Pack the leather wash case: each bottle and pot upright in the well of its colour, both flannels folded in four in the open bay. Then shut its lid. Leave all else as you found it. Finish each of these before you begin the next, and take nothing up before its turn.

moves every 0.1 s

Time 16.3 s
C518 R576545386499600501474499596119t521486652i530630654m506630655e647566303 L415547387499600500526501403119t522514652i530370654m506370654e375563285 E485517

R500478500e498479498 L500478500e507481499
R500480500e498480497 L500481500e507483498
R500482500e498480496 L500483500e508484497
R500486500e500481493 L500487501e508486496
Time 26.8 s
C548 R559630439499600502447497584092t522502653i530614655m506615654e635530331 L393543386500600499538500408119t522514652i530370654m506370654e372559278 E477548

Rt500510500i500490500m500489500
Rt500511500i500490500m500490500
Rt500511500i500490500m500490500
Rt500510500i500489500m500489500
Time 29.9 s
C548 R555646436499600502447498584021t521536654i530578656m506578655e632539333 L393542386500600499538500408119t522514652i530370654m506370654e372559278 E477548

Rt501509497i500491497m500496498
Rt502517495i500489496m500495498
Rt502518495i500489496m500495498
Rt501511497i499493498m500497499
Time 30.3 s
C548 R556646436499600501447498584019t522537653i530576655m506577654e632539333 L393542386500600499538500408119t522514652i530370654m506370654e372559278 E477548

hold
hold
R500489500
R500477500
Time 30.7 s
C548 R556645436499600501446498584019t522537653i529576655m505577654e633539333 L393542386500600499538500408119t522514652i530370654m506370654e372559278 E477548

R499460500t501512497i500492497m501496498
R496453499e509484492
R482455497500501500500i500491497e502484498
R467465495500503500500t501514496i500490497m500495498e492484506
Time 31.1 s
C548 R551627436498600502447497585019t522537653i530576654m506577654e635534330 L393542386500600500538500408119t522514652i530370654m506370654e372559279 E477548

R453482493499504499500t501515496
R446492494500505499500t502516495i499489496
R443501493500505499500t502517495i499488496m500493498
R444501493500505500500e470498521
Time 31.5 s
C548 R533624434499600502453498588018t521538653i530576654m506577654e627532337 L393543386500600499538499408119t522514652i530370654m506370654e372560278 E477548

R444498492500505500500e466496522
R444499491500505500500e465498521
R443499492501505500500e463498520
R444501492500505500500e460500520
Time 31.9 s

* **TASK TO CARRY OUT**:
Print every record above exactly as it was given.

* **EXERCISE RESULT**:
Pack the leather wash case: each bottle and pot upright in the well of its colour, both flannels folded in four in the open bay. Then shut its lid. Leave all else as you found it. Finish each of these before you begin the next, and take nothing up before its turn.

moves every 0.1 s

Time 16.3 s
C518 R576545386499600501474499596119t521486652i530630654m506630655e647566303 L415547387499600500526501403119t522514652i530370654m506370654e375563285 E485517

R500478500e498479498 L500478500e507481499
R500480500e498480497 L500481500e507483498
R500482500e498480496 L500483500e508484497
R500486500e500481493 L500487501e508486496
Time 26.8 s
C548 R559630439499600502447497584092t522502653i530614655m506615654e635530331 L393543386500600499538500408119t522514652i530370654m506370654e372559278 E477548

Rt500510500i500490500m500489500
Rt500511500i500490500m500490500
Rt500511500i500490500m500490500
Rt500510500i500489500m500489500
Time 29.9 s
C548 R555646436499600502447498584021t521536654i530578656m506578655e632539333 L393542386500600499538500408119t522514652i530370654m506370654e372559278 E477548

Rt501509497i500491497m500496498
Rt502517495i500489496m500495498
Rt502518495i500489496m500495498
Rt501511497i499493498m500497499
Time 30.3 s
C548 R556646436499600501447498584019t522537653i530576655m506577654e632539333 L393542386500600499538500408119t522514652i530370654m506370654e372559278 E477548

hold
hold
R500489500
R500477500
Time 30.7 s
C548 R556645436499600501446498584019t522537653i529576655m505577654e633539333 L393542386500600499538500408119t522514652i530370654m506370654e372559278 E477548

R499460500t501512497i500492497m501496498
R496453499e509484492
R482455497500501500500i500491497e502484498
R467465495500503500500t501514496i500490497m500495498e492484506
Time 31.1 s
C548 R551627436498600502447497585019t522537653i530576654m506577654e635534330 L393542386500600500538500408119t522514652i530370654m506370654e372559279 E477548

R453482493499504499500t501515496
R446492494500505499500t502516495i499489496
R443501493500505499500t502517495i499488496m500493498
R444501493500505500500e470498521
Time 31.5 s
C548 R533624434499600502453498588018t521538653i530576654m506577654e627532337 L393543386500600499538499408119t522514652i530370654m506370654e372560278 E477548

R444498492500505500500e466496522
R444499491500505500500e465498521
R443499492501505500500e463498520
R444501492500505500500e460500520
Time 31.9 s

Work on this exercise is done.